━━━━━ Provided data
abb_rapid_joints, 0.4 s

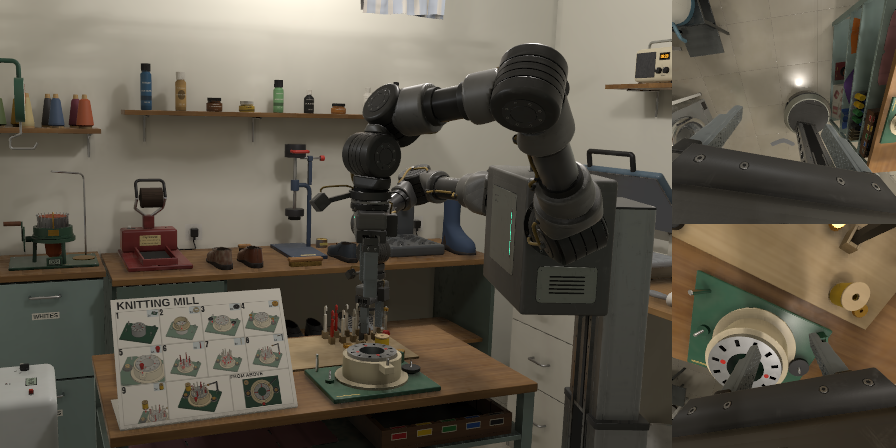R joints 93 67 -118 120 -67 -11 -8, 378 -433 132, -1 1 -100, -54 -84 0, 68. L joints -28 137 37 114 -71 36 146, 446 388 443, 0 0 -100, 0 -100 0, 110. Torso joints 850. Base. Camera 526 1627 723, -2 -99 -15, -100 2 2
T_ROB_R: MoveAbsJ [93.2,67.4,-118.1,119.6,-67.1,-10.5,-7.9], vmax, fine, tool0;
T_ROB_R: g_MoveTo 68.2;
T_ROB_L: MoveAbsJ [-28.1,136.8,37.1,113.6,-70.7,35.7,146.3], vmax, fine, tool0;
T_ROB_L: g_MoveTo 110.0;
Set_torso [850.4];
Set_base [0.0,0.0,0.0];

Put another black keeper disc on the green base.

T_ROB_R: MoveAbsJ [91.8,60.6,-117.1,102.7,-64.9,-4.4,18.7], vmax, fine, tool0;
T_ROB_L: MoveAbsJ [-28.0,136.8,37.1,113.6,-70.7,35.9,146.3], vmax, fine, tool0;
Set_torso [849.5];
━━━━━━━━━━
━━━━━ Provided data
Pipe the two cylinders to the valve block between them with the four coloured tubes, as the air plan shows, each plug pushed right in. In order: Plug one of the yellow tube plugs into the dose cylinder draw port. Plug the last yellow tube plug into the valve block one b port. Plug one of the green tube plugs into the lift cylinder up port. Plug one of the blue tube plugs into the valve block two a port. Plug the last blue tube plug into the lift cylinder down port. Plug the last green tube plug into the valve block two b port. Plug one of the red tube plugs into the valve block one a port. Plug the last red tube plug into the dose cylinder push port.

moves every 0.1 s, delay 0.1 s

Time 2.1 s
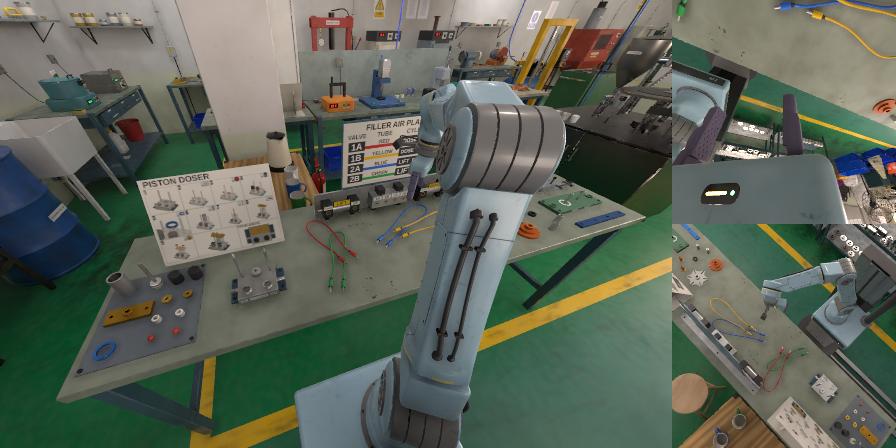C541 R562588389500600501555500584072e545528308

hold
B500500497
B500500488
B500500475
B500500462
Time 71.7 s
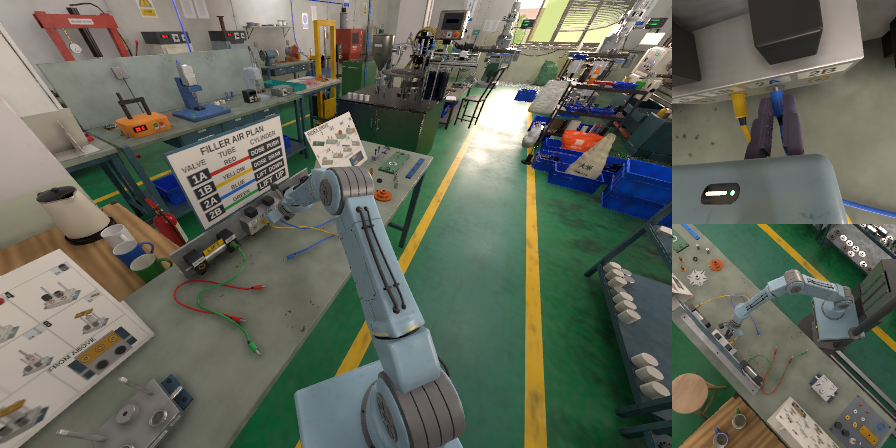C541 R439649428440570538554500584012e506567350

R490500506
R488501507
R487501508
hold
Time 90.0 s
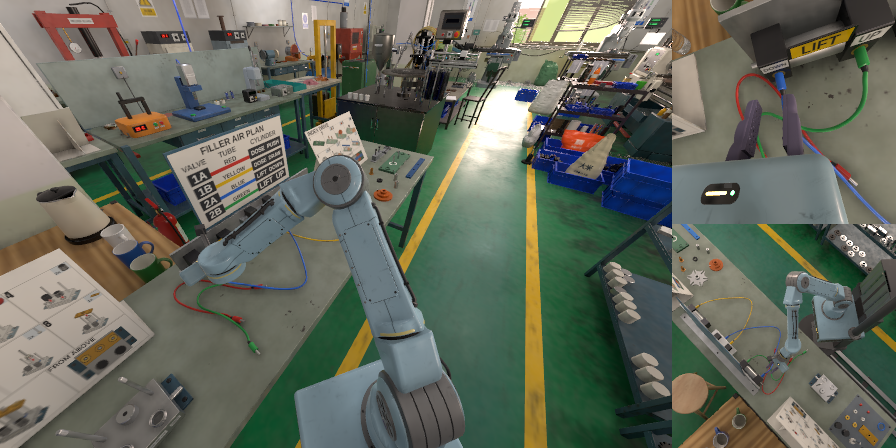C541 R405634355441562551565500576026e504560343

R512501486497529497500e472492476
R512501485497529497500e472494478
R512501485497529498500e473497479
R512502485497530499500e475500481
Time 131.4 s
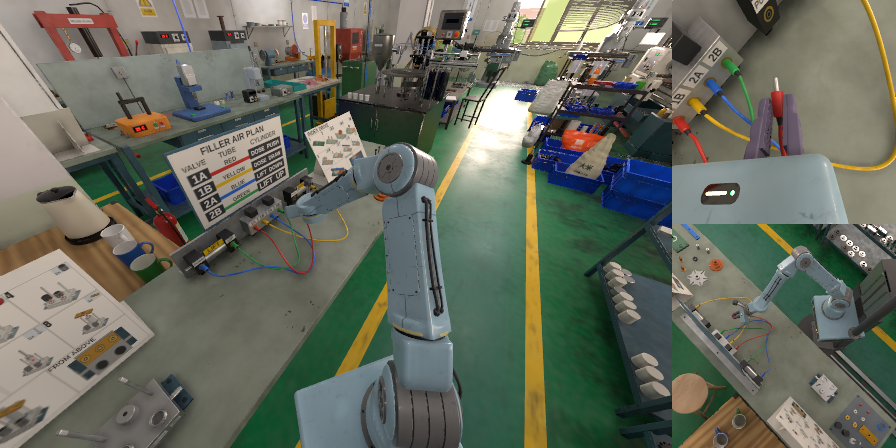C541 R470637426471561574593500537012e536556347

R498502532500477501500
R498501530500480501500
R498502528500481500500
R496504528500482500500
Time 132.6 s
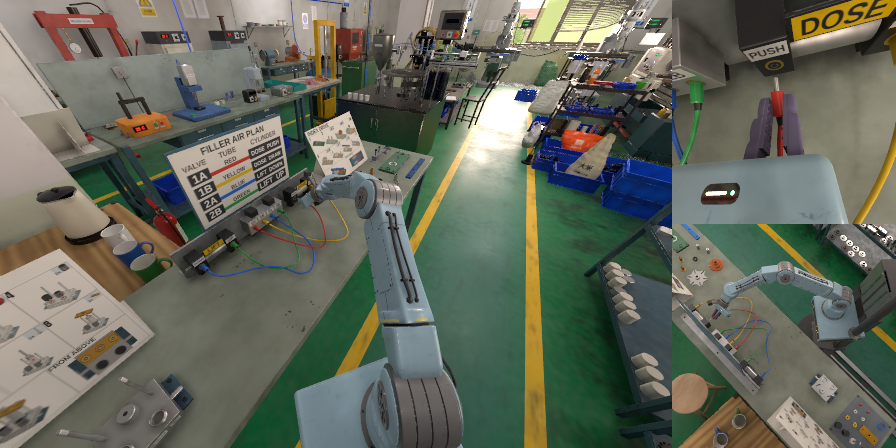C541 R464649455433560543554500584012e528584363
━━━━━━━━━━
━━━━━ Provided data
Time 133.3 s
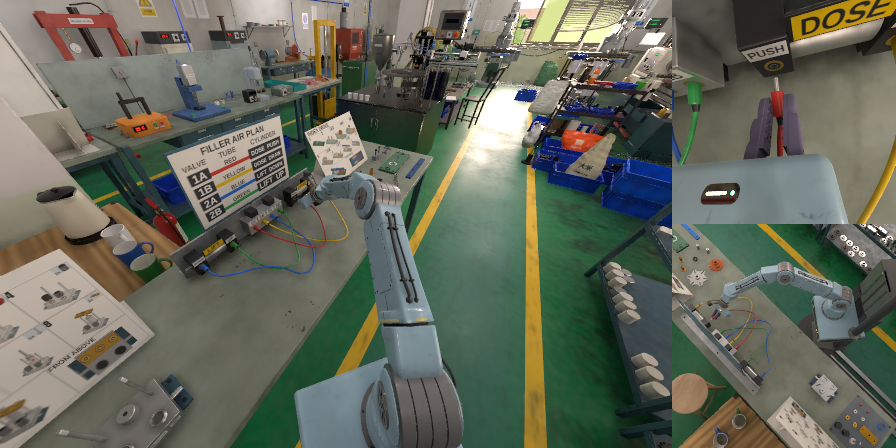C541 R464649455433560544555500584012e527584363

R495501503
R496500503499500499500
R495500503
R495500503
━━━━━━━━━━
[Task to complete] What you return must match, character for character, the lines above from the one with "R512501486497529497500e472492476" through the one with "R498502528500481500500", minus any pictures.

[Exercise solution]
R512501486497529497500e472492476
R512501485497529497500e472494478
R512501485497529498500e473497479
R512502485497530499500e475500481
Time 131.4 s
C541 R470637426471561574593500537012e536556347

R498502532500477501500
R498501530500480501500
R498502528500481500500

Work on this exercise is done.